Should Mediation become “the cultural norm” and will Alternative Dispute Resolution ‘ADR’ become ‘DR’?
At the recent CIArb Mediation Symposium discussing the role of mediation in society, Lord Justice Briggs advocated that mediation should not be compulsory but ought to become the cultural norm. He said of the role of mediators:
“I regard mediators with limitless admiration for what they achieve, a large measure of incomprehension at the magic they use to achieve their results, and I am determined to do what I can to see that mediation continues its inexorable course to being the primary rather than merely alternative means for the resolution of civil disputes.”
Referring to Stage 2 of the Civil Courts Structure Review, Lord Briggs said that:
I. Mediation was performing a broadly satisfactory role at the higher value end of the civil litigation spectrum, above £200,000. Few high value cases now come to trial without one attempt at mediation (or sometimes more), and in many fields only a very small minority therefore get to trial at all.
II. Mediation was showing signs of success for resolving low value claims up to £10,000.

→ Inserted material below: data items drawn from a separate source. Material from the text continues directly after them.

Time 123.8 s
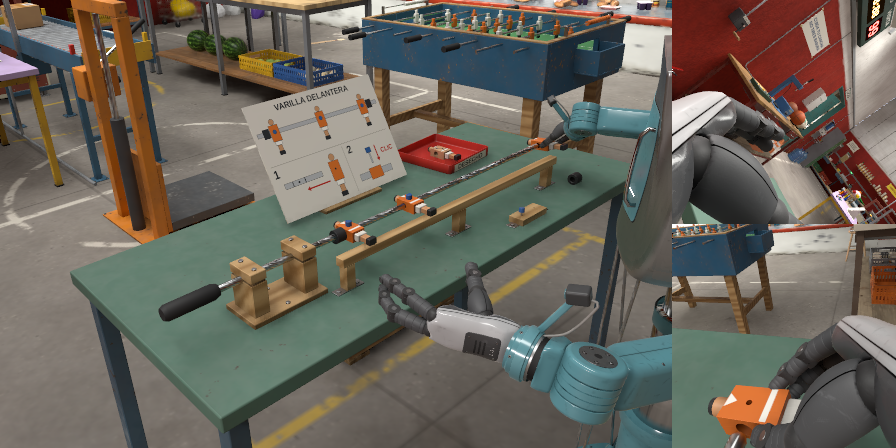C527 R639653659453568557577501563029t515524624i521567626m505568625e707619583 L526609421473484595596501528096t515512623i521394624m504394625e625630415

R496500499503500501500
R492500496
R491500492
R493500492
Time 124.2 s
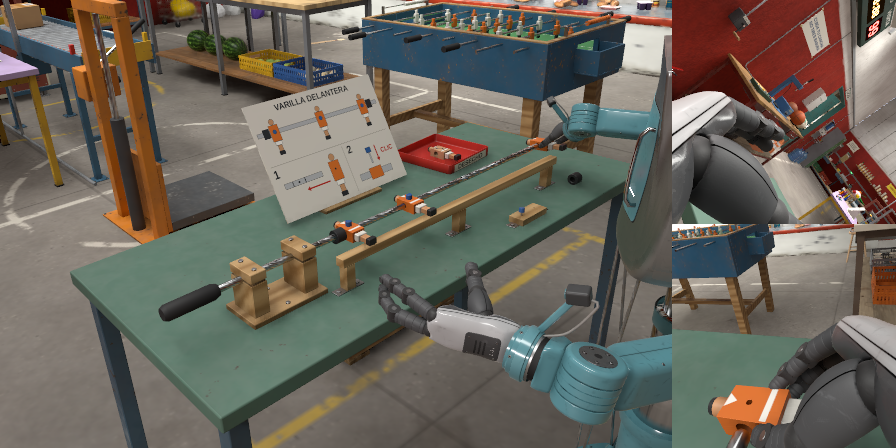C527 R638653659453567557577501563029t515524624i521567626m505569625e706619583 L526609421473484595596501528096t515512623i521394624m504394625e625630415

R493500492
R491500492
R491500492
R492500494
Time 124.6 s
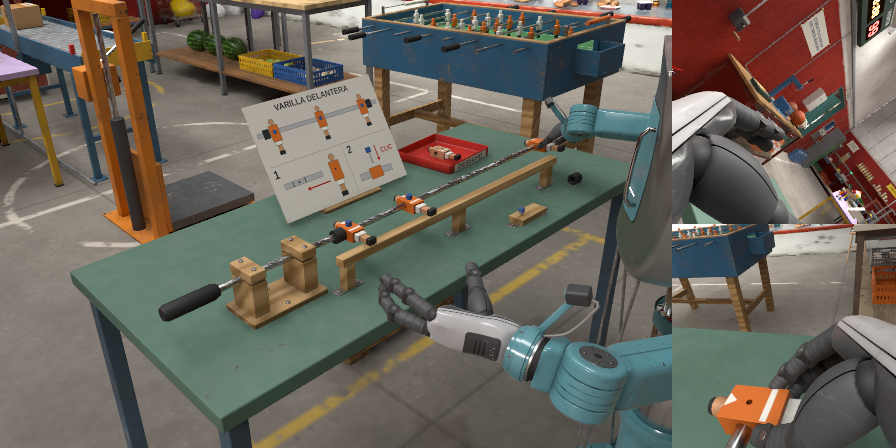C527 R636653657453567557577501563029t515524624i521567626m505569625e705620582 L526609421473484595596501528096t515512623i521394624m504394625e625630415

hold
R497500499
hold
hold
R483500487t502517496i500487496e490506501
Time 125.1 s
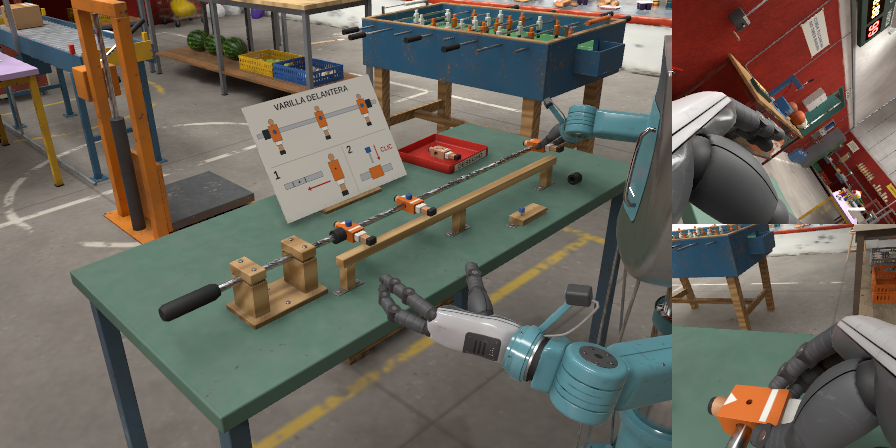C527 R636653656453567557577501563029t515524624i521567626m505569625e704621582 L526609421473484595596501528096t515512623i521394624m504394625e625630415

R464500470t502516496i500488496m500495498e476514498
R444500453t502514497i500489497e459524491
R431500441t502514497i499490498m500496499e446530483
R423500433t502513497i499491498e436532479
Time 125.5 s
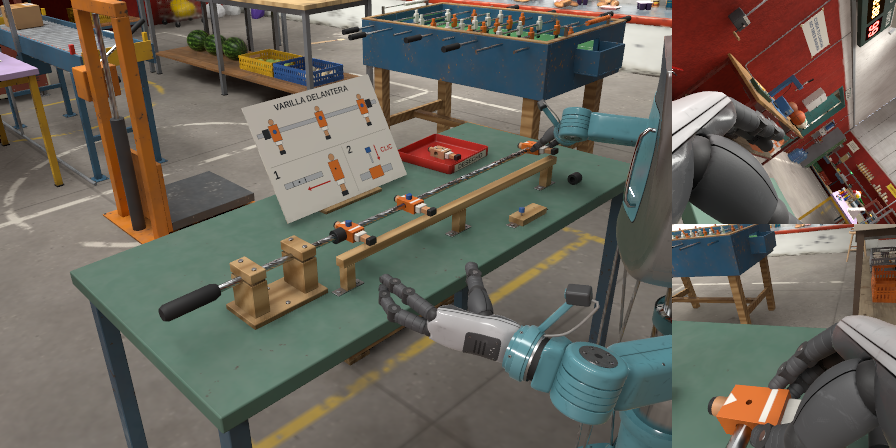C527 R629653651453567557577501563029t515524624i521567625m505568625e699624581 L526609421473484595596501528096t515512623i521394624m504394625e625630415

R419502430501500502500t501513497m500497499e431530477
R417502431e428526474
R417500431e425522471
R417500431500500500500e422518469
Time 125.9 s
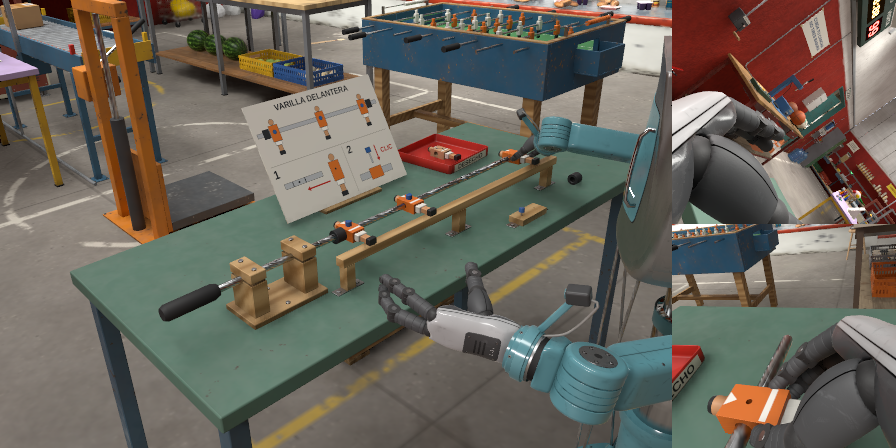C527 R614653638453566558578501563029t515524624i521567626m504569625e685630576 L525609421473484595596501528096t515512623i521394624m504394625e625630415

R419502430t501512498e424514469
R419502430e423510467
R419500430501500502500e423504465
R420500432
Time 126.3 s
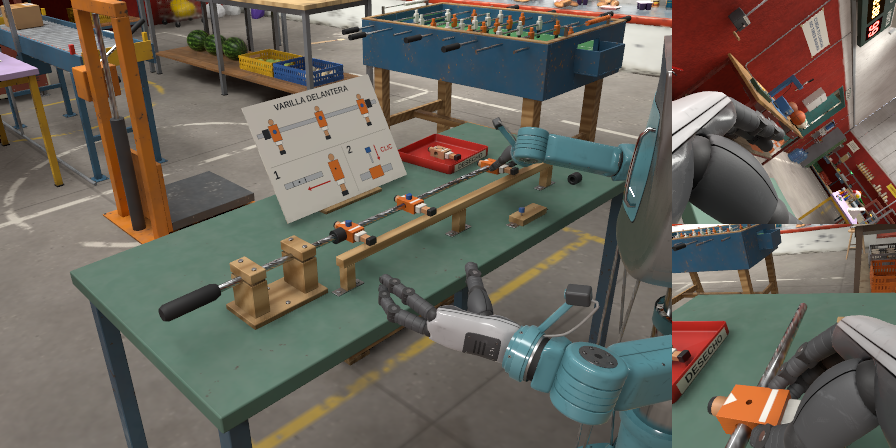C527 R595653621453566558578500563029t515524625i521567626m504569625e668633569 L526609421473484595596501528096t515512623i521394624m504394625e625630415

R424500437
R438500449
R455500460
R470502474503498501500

III. There was a real gap in mediation (or ADR) penetration in relation to the claims in between (£10,000 to £200,000) and particularly in relation to personal injuries (including clinical negligence) cases.
IV. Recent sharp rises in court issue fees had led to a rise in pre-issue mediation.
ADR and the Civil Courts
Commenting on the proposal for an online court, Lord Justice Briggs argued that it would have major implications for the relationship between ADR and the civil courts:
“First and foremost, it brings what we still call ADR into the mainstream of civil dispute resolution, by becoming an essential second stage in the court’s process. In short, it seeks to take the ‘A’ out of ADR. That is why I would like to see the new court called a Resolution or Solutions Court, following the lead set by British Columbia.
I do not mean that we plan to make mediation or other resolution processes compulsory. Parties may still say no, but the cultural norm will be to take part. Going to court will be seen as a process aimed at resolution, not just, or even primarily, at trial.”